Last week, Intel, Yahoo, HP, and an international trio of research institutions announced a joint cloud-computing research initiative. The ambitious six-site project is aimed at developing an Internet-based computer infrastructure stable enough to host companies’ most critical data-processing tasks. The project also holds an unusual promise for advances in fields as diverse as climate change modeling and molecular biology.
The new array of six linked data centers, one operated by each project sponsor, will be one of the largest experiments to date focusing on cloud computing–an umbrella term for moving complex computing tasks, such as data processing and storage, into a network-connected “cloud” of external data centers, which might perform similar tasks for multiple customers.
The project’s large scope will allow researchers to test and develop security, networking, and infrastructure components on a large scale simulating an open Internet environment. But to test this infrastructure, academic researchers will also run real-world, data-intensive projects that, in their own right, could yield advances in fields as varied as data mining, context-sensitive Web search, and communication in virtual-reality environments.
“Making this marriage of substantial processing power, computing resources, and data resources work efficiently, seamlessly, and transparently is the challenge,” says Michael Heath, interim head of the computer-science department at the University of Illinois at Urbana-Champaign, an institute that is part of the alliance. Heath says that for the project to be successful, the team, which also includes Germany’s Karlsruhe Institute of Technology and Singapore’s Infocomm Development Authority, needs “to be running realistic applications.”
Much of the technology industry has recently focused on cloud computing as a next critical architectural advance, but even backers say that the model remains technologically immature.
Web-based software and the ability to “rent” processing power or data storage from outside companies are already common. The most ambitious visions of cloud computing expand on this, predicting that companies will ultimately use remotely hosted cloud services to perform even their most complex computing activities. However, creating an online environment where these complicated tasks are secure, fast, reliable, and simple still presents considerable challenges.
Virtually every big technology company, including Google, IBM, Microsoft, and AT&T, already has a cloud-computing initiative. Farthest along commercially may be Amazon, whose Web Services division already hosts computing, storage, databases, and other resources for some customers.
The new cloud-computing project will consist of six computing clusters, one housed with each founding member of the partnership, with each containing between 1,000 and 4,000 processors. Each of the companies involved has a specific set of research projects planned, with many broadly focusing on operational issues such as security, load balancing, managing parallel processes on a very large scale, and how to configure and secure virtual machines across different locations.
Researchers will be given unusually broad latitude to modify the project’s architecture from top to bottom, developing and experimenting with ideas applying to hardware, software, networking functions, and applications. Project managers say that one goal is to see how changes at one technical level affect others.
“In the cloud, we have the opportunity for integrated design, where one entity can make design choices across an entire environment,” says Russ Daniels, chief technology officer of HP’s cloud-services division. “This way, we can understand the impact of design choices that we make at the infrastructure level, as well as the impact they have on higher-level systems.”

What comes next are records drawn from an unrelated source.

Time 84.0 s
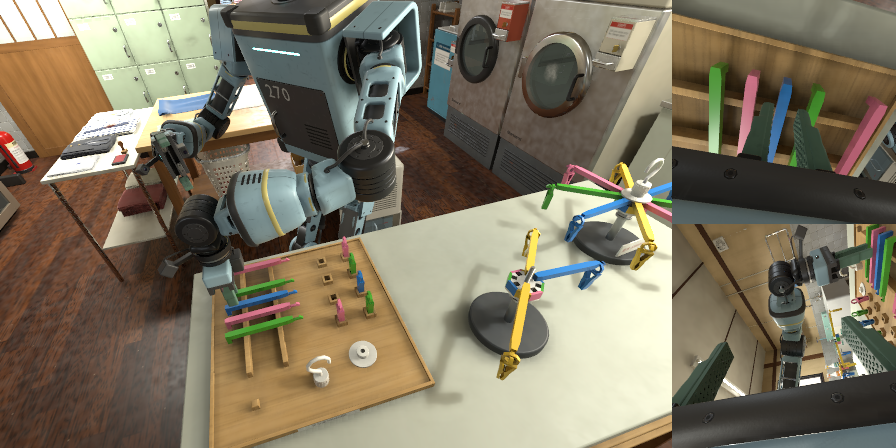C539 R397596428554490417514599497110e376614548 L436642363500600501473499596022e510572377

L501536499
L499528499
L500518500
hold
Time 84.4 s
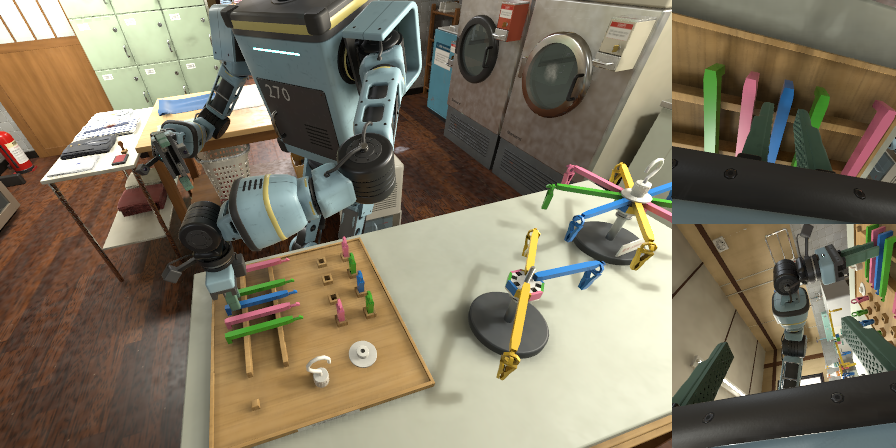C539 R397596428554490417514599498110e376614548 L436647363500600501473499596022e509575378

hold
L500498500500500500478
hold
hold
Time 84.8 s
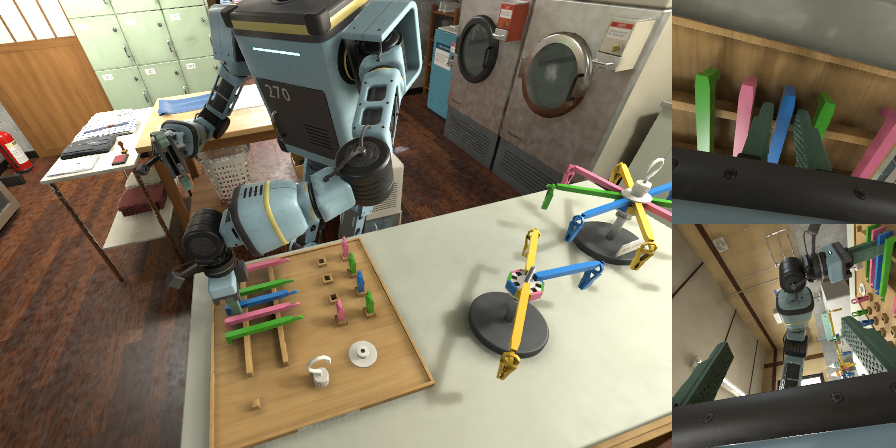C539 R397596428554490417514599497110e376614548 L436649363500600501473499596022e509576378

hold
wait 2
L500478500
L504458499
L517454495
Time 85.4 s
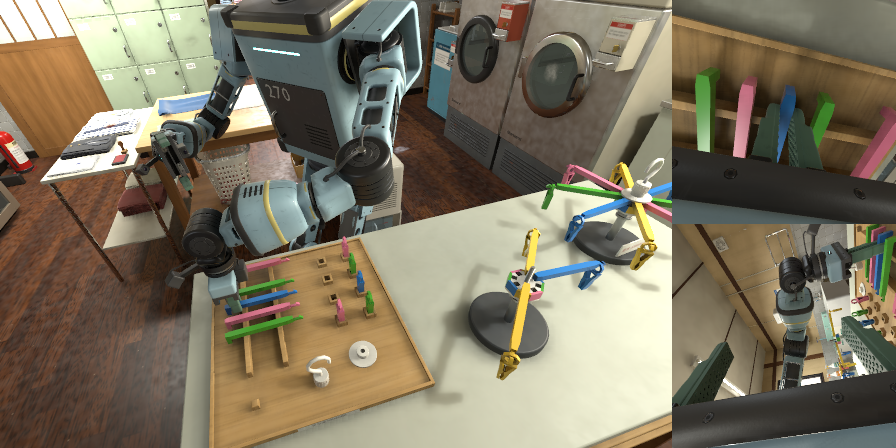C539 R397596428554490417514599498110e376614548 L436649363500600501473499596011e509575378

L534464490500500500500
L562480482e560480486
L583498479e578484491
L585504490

HP, for example, will be focusing in part on an ongoing project called Cells as a Service, an effort to create secure virtual “containers” that are composed of virtual machines, virtual storage volumes, and virtual networks. The containers can be split between separate data centers but still treated by consumers as a traditional, real-world collection of hardware.
Among Yahoo’s specific projects will be the development of Hadoop, an open-source software platform for creating large-scale data-processing and data-querying applications. Yahoo has already built one big cloud-computing facility called M45 that is operated in conjunction with Carnegie Mellon University. M45 will also be folded into this new project.

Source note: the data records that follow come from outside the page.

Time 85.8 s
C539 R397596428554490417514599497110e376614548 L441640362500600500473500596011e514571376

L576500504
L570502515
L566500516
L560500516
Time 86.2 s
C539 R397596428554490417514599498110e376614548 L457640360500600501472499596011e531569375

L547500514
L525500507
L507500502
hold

Running in parallel with this systems-level research will be the assortment of other research projects designed to test the cloud infrastructure.
Computer scientists at the Illinois facility have a handful of data- and processing-intensive projects under way that are likely to be ported to the cloud facilities. According to Heath, one key thrust will be “deep search” and information extraction, such as allowing a computer to understand the real-world context of the contents found in a Web page. For example, today’s search engines have difficulty understanding that a phone number is in fact an active phone number, rather than just a series of digits. A project run by Urbana-Champaign professor Kevin Chang is exploring the idea of using the massive quantities of data collected by Web-wide search engines as a kind of cross-reference tool, so that the joint appearance of “555-1212” with “John Borland” multiple times online might identify the number as a phone number and associate it with that particular name.
Heath says that other projects might include experiments with tele-immersive communication–virtual-reality-type environments that let computers provide physical, or haptic, feedback to users as they communicate or engage in real-world activities controlled remotely over the Web.
In an e-mail, Intel Research vice president Andrew Chein said that other topics could include climate modeling, molecular biology, industrial design, and digital library research.
“By looking at what people are really doing, we will learn about what is really important from an infrastructure perspective,” says Raghu Ramakrishnan, chief scientist for Yahoo’s Cloud Computing and Data Infrastructure Group. “We already know enough to put forth systems that are usable today, but not enough that we can deliver on all the promise that people see in the paradigm.”